Лавровы (Слонимский) - страница 41

— Вас это не касается. Спите.

— Касается. Меня повесят, а вы вешальщика жалеть будете.

— Как вам не стыдно! — тихо воскликнула Мариша, и в ее голосе послышались слезы. — Что я вам плохого сделала?

Николай улыбнулся, глядя на ее бледное, усталое лицо.

— Не надо быть слишком хорошей, — промолвил он. — Надо жалеть с выбором. Я не про раненых говорю. Я вообще про людей говорю.

— А если у кого несчастье?

— Смотря у кого. Некоторым я желал бы несчастья, вот сам хочу кой-кому устроить несчастье.

Удивительнее всего было то, что, говоря такие злые слова, он улыбался доброй улыбкой. Но при этом он вовсе не шутил. Мариша привыкла к тому, что раненые говорят злые слова, даже ругаются. Но у этого все было как-то иначе. Она не знала, что ему ответить.

— Спите! — сказала она строго. — Ночь!

И ушла к себе в каморку.

Но с тех пор Николай то и дело заговаривал с ней.

Каждое его слово было полно гнева, но в то же время она слышала в его голосе неожиданную доброту. Он заговаривал с ней так, словно давно ее знает и лучше понимает ее мысли и чувства, чем она сама. Как будто он и есть тот дядя, к которому она ехала в Петроград и который, как она недавно узнала, умер перед самой войной.

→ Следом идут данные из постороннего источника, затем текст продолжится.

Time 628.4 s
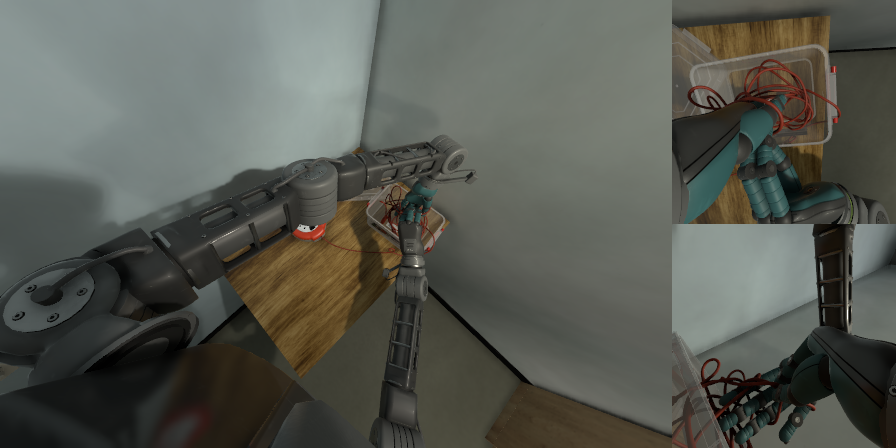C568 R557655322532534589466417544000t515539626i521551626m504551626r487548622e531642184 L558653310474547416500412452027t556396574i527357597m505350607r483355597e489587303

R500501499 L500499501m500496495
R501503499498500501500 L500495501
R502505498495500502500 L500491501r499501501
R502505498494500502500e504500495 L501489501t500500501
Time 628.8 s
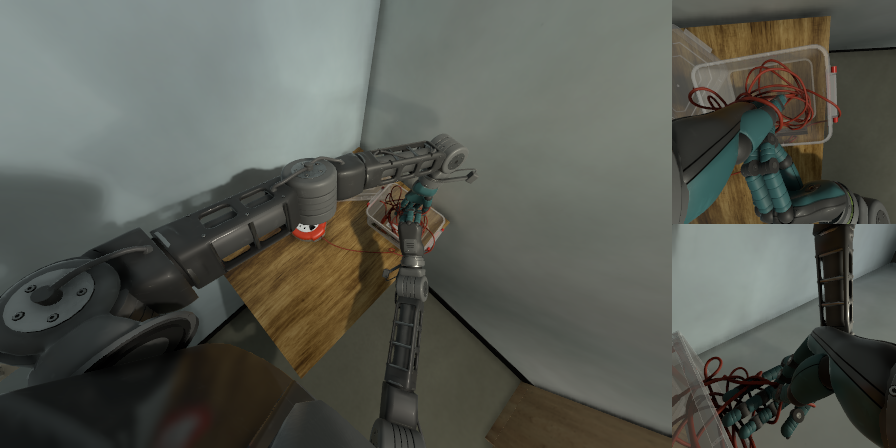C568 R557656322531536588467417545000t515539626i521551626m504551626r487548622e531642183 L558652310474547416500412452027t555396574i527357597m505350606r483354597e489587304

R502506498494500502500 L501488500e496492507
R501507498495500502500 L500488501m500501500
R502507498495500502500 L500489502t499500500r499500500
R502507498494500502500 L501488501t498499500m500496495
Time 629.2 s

Николай не выздоравливал. Рана гноилась. Веселый черноглазый врач уже заранее определил, что в артиллерию ему не вернуться — там надо ездить верхом. А в пехоте он еще может пригодиться. Положение, во всяком случае, не безнадежное. Ничего. Солдат еще послужит.


XIV

В одном из октябрьских номеров вечерней газеты Борис прочел о том, что член Государственной думы Михаил Борисович Орлов состоит в военно-морской комиссии. Это был отец Сережи Орлова, его товарища, вместе с ним окончившего гимназию ускоренным выпуском. Борис бывал у Сережи дома и знал его отца лично. Прочитав об Орлове в газете, он отправился к нему, чтобы рассказать о том, что видел и пережил. Может быть, этому человеку, стоящему теперь у власти, полезно будет узнать правду о солдатской жизни? И еще: может быть, он поможет Борису. Впрочем, Борис сам не знал, чего хочет от члена Государственной думы.

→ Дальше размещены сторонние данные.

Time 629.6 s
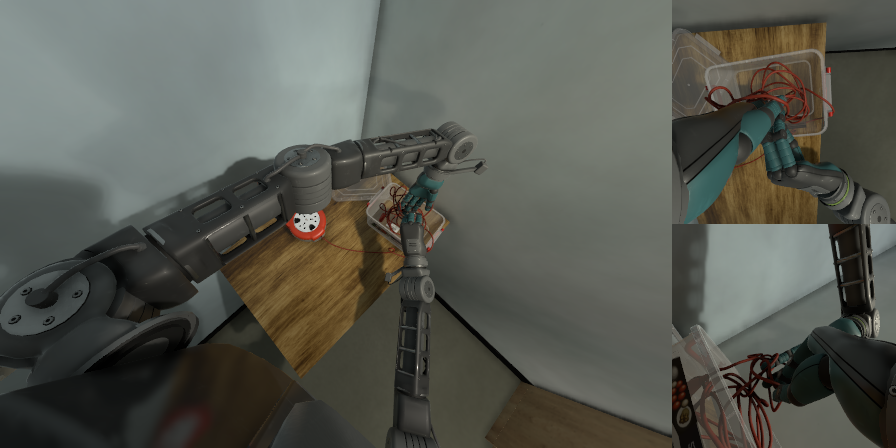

Было восемь часов вечера, когда Борис позвонил у двери общественного деятеля. Член Государственной думы был дома и музицировал. Он сидел в гостиной перед роялем на круглом вращающемся стуле; на таком же стуле рядом с ним сидела его жена. В четыре руки они разыгрывали «Сон в летнюю ночь» Мендельсона.

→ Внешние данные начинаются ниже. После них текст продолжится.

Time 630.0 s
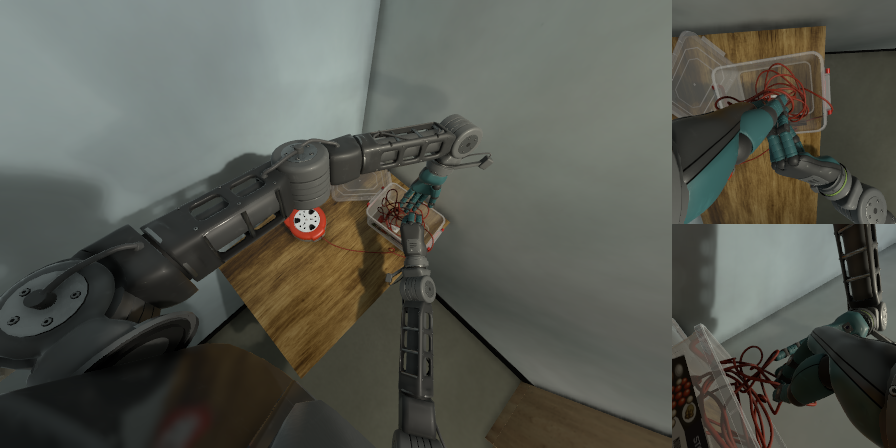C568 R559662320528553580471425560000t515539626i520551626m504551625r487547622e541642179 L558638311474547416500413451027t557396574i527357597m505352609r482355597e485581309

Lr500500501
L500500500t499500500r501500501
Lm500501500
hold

Чистенькая горничная пустила Бориса в прихожую и постучала в дверь гостиной. Музыка прекратилась, и недовольный голос спросил:

— Кто это?

Дверь скрипнула, и член Государственной думы появился перед Борисом. Это был большого роста, плотный человек в идеально чистой пиджачной паре. Борис знал, что это не бутафорская массивность: гимназистом он не раз стискивал зубы, когда Орлов жал ему руку.